VIP and PACAP classically act by way of seven transmembrane G-protein coupled receptors, and primarily lead to activation of protein kinase A and phosphatidyl inositol pathways. These peptides activate these pathways at concentrations in the dynamic range of receptor binding. However, many of the trophic actions of these peptides occur at much lower concentrations. We recently dissected signal transduction pathways used by VIP-related peptide to regulate neural cell growth using a neuroblastoma tumor cell line model. The data show that VIP-related peptides potently regulate the proliferation of neuroblastoma cells at concentrations as low as 10^-13M via the MAP kinase signaling pathways (J Biol Chem., 1998). In addition, the studies have identified a novel growth-related receptor for PHI, a peptide encoded on the same gene as VIP.

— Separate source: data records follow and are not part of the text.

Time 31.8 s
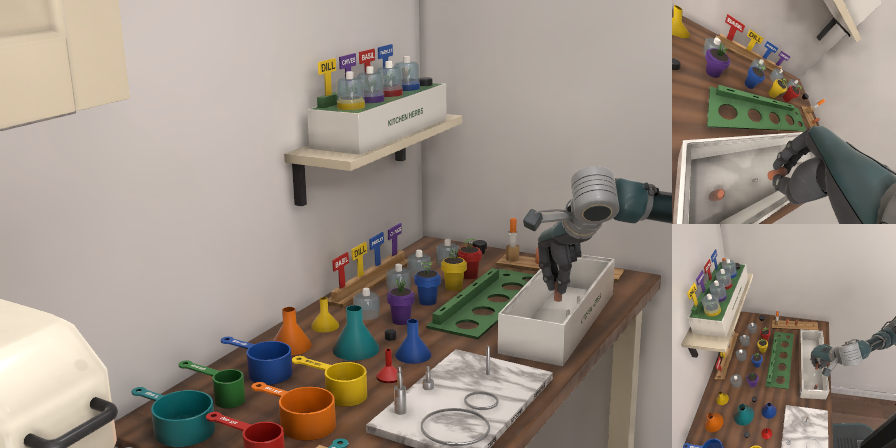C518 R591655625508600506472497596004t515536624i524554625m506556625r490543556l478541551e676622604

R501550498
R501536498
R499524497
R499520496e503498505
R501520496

This work has led an unexpected finding in the laboratory, that peptides in the VIP family may also act to control growth through a completely different receptor and signaling system. Specifically we have determined that VIP-related peptides also potently act on single transmembrane receptors that classically respond to peptides in the atrial natriuretic peptide (ANP) family (J Biol Chem., 2001). Moreover, the data indicate for the first time that the proliferation of neural cells may be regulated by natriuretic peptides. We have now determined that natriuretic peptides and their receptors are expressed in the mouse neural tube, and that natriuretic peptides regulate proliferation and neurite out growth in cultures of embryonic neuroblasts (Dev Biol., 2004). Natriuretic peptides, like PACAP, may thus play an important role in brain development.

Zebrafish as a model for neurodevelopment

Whole mount insitu hybridization signals for the PAC1 receptor in zebrafish embryos 48 hours after fertilization
Whole mount in situ1 receptor in zebrafish embryos 48 hours after fertilization

Zebrafish represent a new vertebrate model which has many attributes which are desirable for the study of neurodevelopment, regeneration, cancer and behavior. These include transparent embryos allowing visualization of specific neurons and structures via green fluorescent protein tagging, rapid development, large numbers of offspring, and ability to utilize forward and reverse genetics. Dr. Waschek recently spent nine months sabbatical leave in the laboratory of Dr. Steven Ekker at the University of Minnesota. As a result of this, several new projects have been initiated in the laboratory. Among these are projects to use the zebrafish model to 1) study the developmental actions of PACAP, 2) screen a morpholino library to discover new genes involved in axonal pathfinding, and 3) create a fish model of spinal cerebellar ataxia.

Enhancer trap zebrafish embryo that strongly expresses GFP in primary motor neurons and in a single projection that innervates the ventral myotomes
This line was created in the lab of Dr. Steve Ekker (U of Minnesota), and is being used to screen for genes that regulate axonal pathfinding.